Nicola Todde

Appena arrivati all’ingresso di Dachau mi sono chiesto dove fossimo arrivati perché non mi pareva di vedere niente di simile ad un campo di concentramento, ma fatti pochi metri ci siamo ritrovati di fronte al cancello dove mi si è gelato subito il sangue di fronte alla scritta Arbeit macht frei , una falsa speranza di ciò che aspettava chi varcava quella soglia.

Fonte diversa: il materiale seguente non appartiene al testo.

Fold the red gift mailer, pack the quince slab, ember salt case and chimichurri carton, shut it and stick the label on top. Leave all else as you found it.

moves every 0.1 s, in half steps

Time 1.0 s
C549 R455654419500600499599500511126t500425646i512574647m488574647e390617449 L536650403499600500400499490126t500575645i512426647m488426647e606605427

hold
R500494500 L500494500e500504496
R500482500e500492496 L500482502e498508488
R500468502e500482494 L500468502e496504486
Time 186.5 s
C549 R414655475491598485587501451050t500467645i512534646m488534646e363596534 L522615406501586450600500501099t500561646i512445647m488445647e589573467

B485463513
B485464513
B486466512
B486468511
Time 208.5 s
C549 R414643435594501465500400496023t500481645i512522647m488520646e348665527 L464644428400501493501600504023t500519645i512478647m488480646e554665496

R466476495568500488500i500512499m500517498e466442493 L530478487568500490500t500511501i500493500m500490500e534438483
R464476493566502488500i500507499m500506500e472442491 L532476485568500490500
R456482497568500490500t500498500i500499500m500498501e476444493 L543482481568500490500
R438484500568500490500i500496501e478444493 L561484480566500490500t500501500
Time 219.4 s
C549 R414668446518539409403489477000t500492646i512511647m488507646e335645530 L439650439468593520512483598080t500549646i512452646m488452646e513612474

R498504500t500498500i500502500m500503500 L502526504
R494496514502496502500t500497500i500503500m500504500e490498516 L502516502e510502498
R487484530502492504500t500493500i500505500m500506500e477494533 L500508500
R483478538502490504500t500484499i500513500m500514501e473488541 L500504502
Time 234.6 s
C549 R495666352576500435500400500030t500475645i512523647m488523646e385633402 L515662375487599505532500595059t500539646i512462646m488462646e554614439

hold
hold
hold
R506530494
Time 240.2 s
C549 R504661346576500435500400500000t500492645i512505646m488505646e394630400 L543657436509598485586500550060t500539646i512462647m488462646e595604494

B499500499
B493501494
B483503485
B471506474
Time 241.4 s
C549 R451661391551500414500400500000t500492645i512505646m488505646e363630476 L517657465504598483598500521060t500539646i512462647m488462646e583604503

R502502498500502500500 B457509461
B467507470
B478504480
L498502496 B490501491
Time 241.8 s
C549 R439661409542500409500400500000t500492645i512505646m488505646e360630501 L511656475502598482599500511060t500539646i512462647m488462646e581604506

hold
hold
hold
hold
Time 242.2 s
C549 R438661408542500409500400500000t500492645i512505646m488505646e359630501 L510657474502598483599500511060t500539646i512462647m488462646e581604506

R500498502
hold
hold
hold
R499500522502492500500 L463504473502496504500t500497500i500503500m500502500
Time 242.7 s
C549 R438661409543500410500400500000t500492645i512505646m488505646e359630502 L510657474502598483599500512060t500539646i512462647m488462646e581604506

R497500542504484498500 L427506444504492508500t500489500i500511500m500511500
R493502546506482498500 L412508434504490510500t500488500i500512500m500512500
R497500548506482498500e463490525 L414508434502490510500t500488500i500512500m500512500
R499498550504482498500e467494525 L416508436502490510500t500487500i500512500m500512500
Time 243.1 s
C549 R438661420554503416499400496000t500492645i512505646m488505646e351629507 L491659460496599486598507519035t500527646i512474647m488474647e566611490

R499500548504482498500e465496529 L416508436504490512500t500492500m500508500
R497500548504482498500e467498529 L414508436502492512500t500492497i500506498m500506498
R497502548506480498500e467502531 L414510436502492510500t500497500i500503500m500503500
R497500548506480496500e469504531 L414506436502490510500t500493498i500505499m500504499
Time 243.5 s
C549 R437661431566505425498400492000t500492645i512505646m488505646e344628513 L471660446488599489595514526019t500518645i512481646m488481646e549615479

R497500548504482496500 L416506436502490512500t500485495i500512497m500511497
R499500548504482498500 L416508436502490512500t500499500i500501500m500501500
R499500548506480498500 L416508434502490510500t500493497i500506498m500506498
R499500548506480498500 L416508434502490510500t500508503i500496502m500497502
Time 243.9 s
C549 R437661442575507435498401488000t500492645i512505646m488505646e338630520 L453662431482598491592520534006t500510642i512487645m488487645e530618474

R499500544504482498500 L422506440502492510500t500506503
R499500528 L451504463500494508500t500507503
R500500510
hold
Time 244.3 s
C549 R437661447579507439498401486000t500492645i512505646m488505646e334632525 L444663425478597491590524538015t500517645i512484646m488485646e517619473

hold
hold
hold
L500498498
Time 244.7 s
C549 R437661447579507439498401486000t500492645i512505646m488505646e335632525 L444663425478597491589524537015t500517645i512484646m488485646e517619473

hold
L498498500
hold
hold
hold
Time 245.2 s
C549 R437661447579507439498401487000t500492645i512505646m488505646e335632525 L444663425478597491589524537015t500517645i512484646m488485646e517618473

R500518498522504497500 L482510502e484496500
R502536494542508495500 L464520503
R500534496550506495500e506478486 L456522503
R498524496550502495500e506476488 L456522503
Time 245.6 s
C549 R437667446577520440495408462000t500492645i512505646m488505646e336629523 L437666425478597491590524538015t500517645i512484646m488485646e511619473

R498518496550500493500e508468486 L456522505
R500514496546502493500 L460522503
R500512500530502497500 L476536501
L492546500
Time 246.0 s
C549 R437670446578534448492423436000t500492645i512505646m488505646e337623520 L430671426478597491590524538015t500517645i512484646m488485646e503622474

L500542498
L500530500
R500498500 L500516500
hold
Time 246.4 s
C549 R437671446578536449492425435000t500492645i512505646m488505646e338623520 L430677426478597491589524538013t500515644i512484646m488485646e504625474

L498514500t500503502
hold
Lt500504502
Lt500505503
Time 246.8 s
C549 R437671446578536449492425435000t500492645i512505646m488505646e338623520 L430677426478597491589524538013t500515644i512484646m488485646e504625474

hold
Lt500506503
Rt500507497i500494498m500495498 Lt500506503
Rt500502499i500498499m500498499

Una volta entrati nel museo abbiamo trovato stanze con documenti e descrizioni storiche. La stanza che più mi ha colpito è quella dove avveniva lo smistamento dei deportati .Sulla parete la grossa scritta Rauchen verboten, vietato fumare: raccapricciante! Poi ci hanno portato in una sala dove hanno proiettato il documentario che racconta Dachau: tutto documentato perché Dachau è stato il primo campo e il modello per tutti gli altri campi. Appena usciti abbiamo cercato le baracche, che se pur all’interno ricostruite, rendono bene l’idea dello spazio, di come le persone vi stessero stipate come bestie. Poi abbiamo cercato i forni crematori, in fondo al campo, mimetizzati tra la vegetazione e all’interno, pensare alla situazione reale, mi ha fatto venire i brividi. Il momento però in cui mi sono trovato più a disagio è stato all’interno della camera a gas dove ho avuto la sensazione di claustrofobia, sono dovuto uscire in preda all’angoscia, anche se ci avevano detto che quella camera a gas non è mai entrata in funzione. La visita al campo è stata dunque di forte impatto emotivo; lì si riflette molto su ciò che è successo, sulle cause e si esce con un diverso modo di avvicinarsi alla storia passata e presente.